This page was generated from docs/notebooks/curriculum_learning.ipynb. Interactive online version: Open In Colab.

Curriculum Learning

[2]:
from psychrnn.tasks.perceptual_discrimination import PerceptualDiscrimination
from psychrnn.backend.models.basic import Basic
from psychrnn.backend.curriculum import Curriculum, default_metric
import numpy as np

from matplotlib import pyplot as plt
%matplotlib inline

Instantiate Curriculum Object

We generate a list of tasks that constitute our curriculum. We will train on these tasks one after another. In this example, we train the network on tasks with higher coherence, slowly decreasing to lower coherence.

[3]:
pds = [PerceptualDiscrimination(dt = 10, tau = 100, T = 2000, N_batch = 50, coherence = .7 - i/5) for i in range(4)]

Set optional parameters for the curriculum object. More information about these parameters is available here.

[4]:
metric = default_metric # Function for calculating whether the stage advances and what the metric value is at each metric_epoch. Default: default_metric().
accuracies = [pds[i].accuracy_function for i in range(len(pds))] # optional list of functions to use to calculate network performance for the purposes of advancing tasks. Used by default_metric() to compute accuracy. Default: [tasks[i].accuracy_function for i in range(len(tasks))].
thresholds = [.9 for i in range(len(pds))] # Optional list of thresholds. If metric = default_metric, accuracies must reach the threshold for a given stage in order to advance to the next stage. Default: [.9 for i in range(len(tasks))]
metric_epoch = 1 # calculate the metric / test if advance to the next stage every metric_epoch training epochs.
output_file = None # Optional path to save out metric value and stage to. Default: None.

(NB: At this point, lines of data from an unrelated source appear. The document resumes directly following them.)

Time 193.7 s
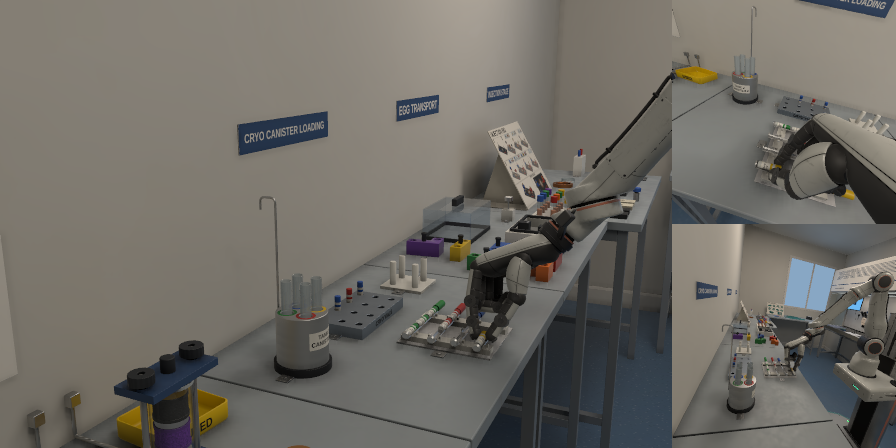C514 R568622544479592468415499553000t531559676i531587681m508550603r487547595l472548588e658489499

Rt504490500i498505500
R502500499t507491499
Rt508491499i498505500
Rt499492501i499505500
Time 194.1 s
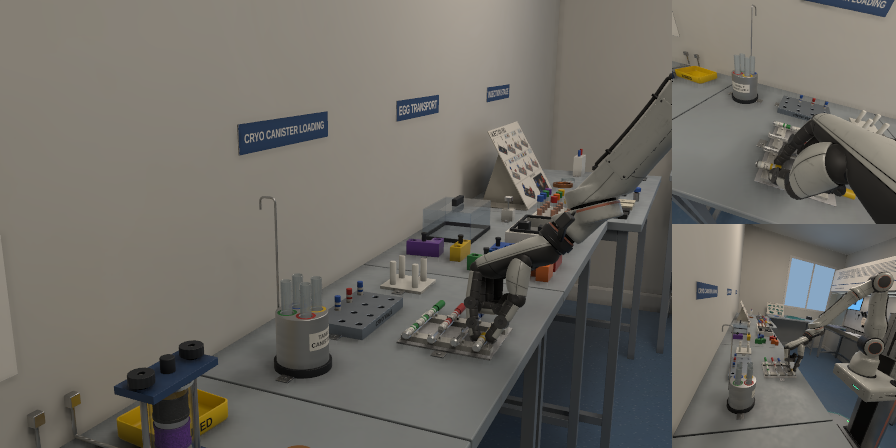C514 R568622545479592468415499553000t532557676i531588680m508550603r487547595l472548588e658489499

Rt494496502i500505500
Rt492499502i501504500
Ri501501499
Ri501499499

Initialize a curriculum object with information about the tasks we want to train on.

[5]:
curriculum = Curriculum(pds, output_file=output_file, metric_epoch=metric_epoch, thresholds=thresholds, accuracies=accuracies, metric=metric)

Initialize Models

We add in a few params that Basic(RNN) needs but that PerceptualDiscrimination doesn’t generate for us.

[6]:
network_params = pds[0].get_task_params()
network_params['name'] = 'curriculumModel' #Used to scope out a namespace for global variables.
network_params['N_rec'] = 50

Instantiate two models. curriculumModel that will be trained on the series of tasks, pds, defined above. basicModel will be trained only on the final task with lowest coherence.

[7]:
curriculumModel = Basic(network_params)
network_params['name'] = 'basicModel'
basicModel = Basic(network_params)

Train Models

Set the training parameters for our model to include curriculum. The other training parameters shown in Simple Example can also be included.

[8]:
train_params = {}
train_params['curriculum'] = curriculum

We will train the curriculum model using train_curric() which is a wrapper for train that does’t require a task to be passed in outside of the curriculum entry in train_params.

[9]:
curric_losses, initialTime, trainTime = curriculumModel.train_curric(train_params)
Accuracy: 0.6
Accuracy: 0.62
Accuracy: 0.48
Accuracy: 0.48
Accuracy: 0.44
Accuracy: 0.44
Accuracy: 0.42
Accuracy: 0.5
Accuracy: 0.5
Iter 500, Minibatch Loss= 0.180899
Accuracy: 0.62
Accuracy: 0.46
Accuracy: 0.52
Accuracy: 0.46
Accuracy: 0.52
Accuracy: 0.6
Accuracy: 0.38
Accuracy: 0.6
Accuracy: 0.6
Accuracy: 0.4
Iter 1000, Minibatch Loss= 0.114158
Accuracy: 0.48
Accuracy: 0.44
Accuracy: 0.5
Accuracy: 0.5
Accuracy: 0.58
Accuracy: 0.98
Stage 1
Accuracy: 1.0
Stage 2
Accuracy: 1.0
Stage 3
Accuracy: 0.92
Stage 4
Optimization finished!

Set training parameters for the non-curriculum model. We use performance_measure and cutoff so that the model trains until it 90% accurate on the hardest task, just like the curriculum model does. This will give us a more fair comparison when we look at losses and training time

[10]:
def performance_measure(trial_batch, trial_y, output_mask, output, epoch, losses, verbosity):
    return pds[len(pds)-1].accuracy_function(trial_y, output, output_mask)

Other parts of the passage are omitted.